Maureen Lipmann (dont la carrière s’est surtout concentrée au théâtre et à la télévision britanniques) s’était déjà exprimée par le passé sur le choix des interprètes de personnages juifs. En 2019, elle a fait partie des signataires d’une lettre ouverte publiée au moment de la production à Londres de Falsettos, une comédie musicale de Broadway dans laquelle le thème de l’identité juive new-yorkaise tient une place importante.

À l’unisson d’une vingtaine de professionnels britanniques du théâtre, Lipmann avait regretté “l’absence de personnes juives au casting et dans l’équipe de production”. S’émouvant d’un “cas flagrant d’appropriation [culturelle]”, les signataires avaient employé l’expression controversée de “jewface” (une référence au “blackface”, qui désigne le fait pour une personne blanche de se grimer en noir).

Le “jewface” peut-il être assimilé au “blackface” ?

Sans faire les gros titres, les récents développements du débat au Royaume-Uni ont trouvé un écho outre-Atlantique sous la plume de Marcus J. Freed, un acteur de nationalité britannique qui contribue régulièrement au magazine juif de Los Angeles The Jewish JournalS’il rejoint en partie Lipman, ce dernier met aussi en garde contre les amalgames. “Bien qu’​il y ait sans doute un vrai sujet sur le plan de l’appropriation culturelle, le ‘jewface’ n’entre pas dans la même catégorie que le ‘blackface’, le ‘brownface’ ou le ‘yellowface’ [qui désigne la représentation par les Occidentaux de personnages asiatiques stéréotypés]. Pour paraphraser une option que proposait autrefois Facebook pour définir son statut matrimonial : ‘c’est compliqué’”, écrit Freed.

Cet automne, la journaliste Sarah Seltzer s’était elle aussi interrogée, dans le magazine Timesur les raisons pour lesquelles – ainsi que le formulait le titre de son article – “les rôles de femmes juives à Hollywood reviennent rarement à des actrices juives”. Elle citait, entre autres exemples, le cas de Felicity Jones interprétant l’ancienne juge de la Cour suprême Ruth Bader Ginsburg dans le film Une femme d’exception (2018). Comme le précise Seltzer, parler de racisme ou d’appropriation culturelle dans de tels cas serait une erreur, dans la mesure où “la judéité échappe aux catégories raciales, religieuses et ethniques – pour certains, être juif relève de l’une de ces catégories, pour d’autres, des trois à la fois – et parce que les Juifs qui sont Blancs jouissent eux aussi du privilège blanc aux États-Unis”.

“Quelque chose cloche”

Mais, le déséquilibre que percevait cette journaliste – “alors que, précisait-elle, on ne manque pas d’acteurs juifs à Hollywood” – serait “le signe que quelque chose cloche. Comme si le fait de laisser une actrice juive jouer un rôle de juive se heurtait à une barrière dont on n’avait pas conscience qu’elle existait encore”.

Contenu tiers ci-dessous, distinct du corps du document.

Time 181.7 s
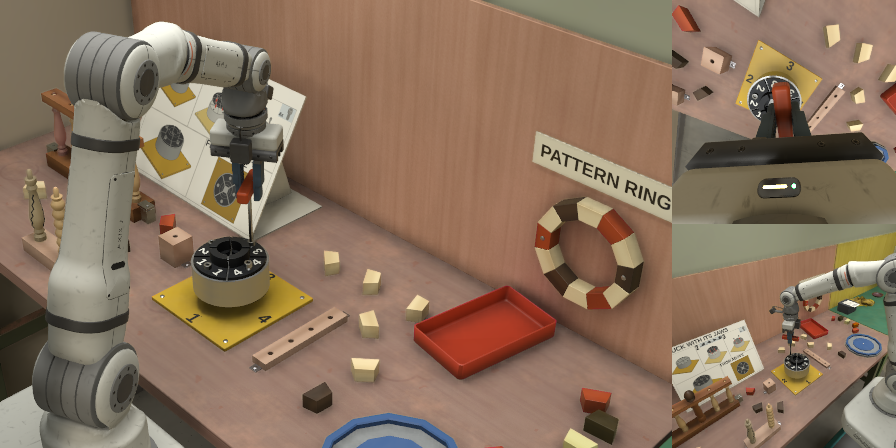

Pour Seltzer, le problème plus général est celui d’“une forme d’exclusion subtile” et d’“opportunités manquées” pour les acteurs appartenant à des minorités quelles qu’elles soient. “Même quand les histoires de groupes marginalisés sont portées à l’écran, elles sont toujours légèrement édulcorées pour être conforme aux attentes d’un public blanc ou appartenant à la norme dominante”, estime-t-elle.

De la valeur de l’“expérience vécue”

Invité à s’exprimer dans le même article du Jewish Chronicle que Maureen Lipman, le dramaturge Patrick Marber s’agace lui de voir ressurgir ce genre de débats. Il critique notamment la notion d’“expérience vécue”, dont d’aucuns estiment qu’elle devrait entrer en ligne de compte dans le casting de personnages appartenant à des minorités.

Pour ce grand nom du théâtre britannique, l’argument de l’expérience vécue constitue au contraire “une forme de déni de la nature même de la créativité. Il nie aux acteurs ce droit, qui est aussi un défi essentiel, de se mettre dans la peau de quelqu’un d’autre afin d’interpréter un être humain d’une autre époque, d’une autre culture, d’une autre religion, d’une autre sexualité ou d’un autre genre”.

“Nous les Juifs, devons être ouverts et généreux, affirme-t-il. Je pense qu’un non-Juif peut jouer un Juif et que le contraire est aussi valable.” Il ajoute :

Certes je n’aime pas quand les personnages juifs sont mal joués, mais je déteste encore plus les quotas.”